Die Mühlen der EU-Bürokratie mahlen langsam. Nach viel Überzeugungsarbeit hat sich die EU-Kommission nun endgültig entschlossen, die Republik Österreich wegen mangelnder Umsetzung der Richtlinie 95/46/EG zu verklagen.

Sie begründet ihren Schritt damit, dass die österreichische Datenschutzkommission (DSK) nicht über die nötige Unabhängigkeit verfüge. Nach Meinung der Kommission stimmt das österreichische Datenschutzgesetz nicht mit dem EU-Recht überein, das von den Mitgliedstaaten die Errichtung einer gänzlich unabhängigen Einrichtung verlangt, die die Anwendung der Datenschutzrichtlinie von 1995 (Richtlinie 95/46/EG) überwachen soll.

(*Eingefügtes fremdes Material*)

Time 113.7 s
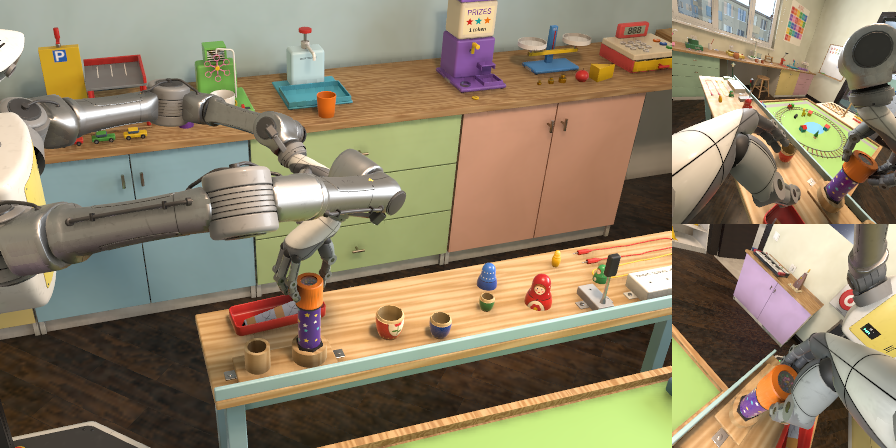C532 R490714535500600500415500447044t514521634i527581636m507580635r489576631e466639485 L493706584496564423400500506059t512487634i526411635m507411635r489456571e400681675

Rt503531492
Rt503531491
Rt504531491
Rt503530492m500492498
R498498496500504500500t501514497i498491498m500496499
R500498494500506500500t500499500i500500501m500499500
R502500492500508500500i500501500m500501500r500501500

Im österreichischen Datenschutzgesetz von 2000 heißt es zwar, dass die Mitglieder der Datenschutzkommission in Ausübung ihres Amtes unabhängig und an keine Weisungen gebunden sind. Dennoch hält die Kommission eine vollkommene Unabhängigkeit im Sinne der EU-Datenschutzgesetzgebung aus folgenden Gründen für nicht gegeben:

  • Die Datenschutzkommission bleibt der Aufsicht durch das Bundeskanzleramt unterstellt, da es organisatorisch als auch personell dem Kanzleramt angeschlossen ist: Es verfügt weder über eine eigene Personal- und Sachausstattung noch über eigene Haushaltsmittel.
  • Seit ihrer Gründung 1980 werden die laufenden Geschäfte dieser Kommission von einem geschäftsführenden Mitglied wahrgenommen, der dem Bundeskanzleramt unterstellt ist.
  • Der Bundeskanzler hat das Recht, sich beim Vorsitzenden und beim geschäftsführenden Mitglied über alle Gegenstände der Geschäftsführung der Datenschutzkommission zu unterrichten. Hierdurch werden die Mitglieder der Datenschutzkommission daran gehindert, ihr Amt in völliger Unabhängigkeit auszuüben.

Zu Beginn des Vertragsverletzungsverfahrens hat die Kommission Österreich in einer mit Gründen versehenen Stellungnahme aus dem Jahr 2009 aufgefordert, die Organisationsstruktur der Datenschutzkommission zu ändern. Da Österreich der Aufforderung nicht nachgekommen ist, hat die Kommission jetzt beschlossen, vor dem Gerichtshof Klage gegen Österreich zu erheben.

HINHALTEPOLITIK In den letzten Jahren gelang es Österreich immer wieder durch Versprechungen, Hinweise auf geplante Gesetzesnovellen und kosmetische Korrekturen, das Verfahren zu verschleppen. Im Herbst 2009 wurde »letztmalig« eine EU-Klage angedroht. Ergebnis war in Folge die DSG-Novelle 2010, die überhastet Dezember 2009 beschlossen wurde. Das Bundeskanzleramt hoffte mit Verweis auf die neue Bestimmungen, ein EuGH-Verfahren abwenden zu können. Statt jedoch die Unabhängigkeit der DSK zu verbessern, wurde sie mit der Novelle sogar verschlechtert. ARGE-Daten-Chef Hans Zeger: »Die personelle Ausstattung der DSK sollte endlich auf ein dem Aufgabenumfang angemessenes Niveau gehoben werden. Während EU-Länder vergleichbarer Größe durchschnittlich – die auch nicht sehr große Zahl – von 45 Mitarbeitern beschäftigen, sind es bei der DSK überhaupt nur 20 Mitarbeiter, von denen wieder mehr als die Hälfte bloß Registrierungsakten verwaltet.« Es sei nicht nachvollziehbar, warum Aufsichtsstellen vergleichsweise kleiner Branchen (Energie, Telefon, Internet) mit hundert und mehr Mitarbeitern ausgestattet sind, die DSK, die alle Datenverarbeitungsaktivitäten von etwa 5.000 Behörden und Körperschaften, 100.000 Vereinen und 400.000 Unternehmen überwachen soll, systematisch personell und finanziell ausgehungert werde, so Zeger.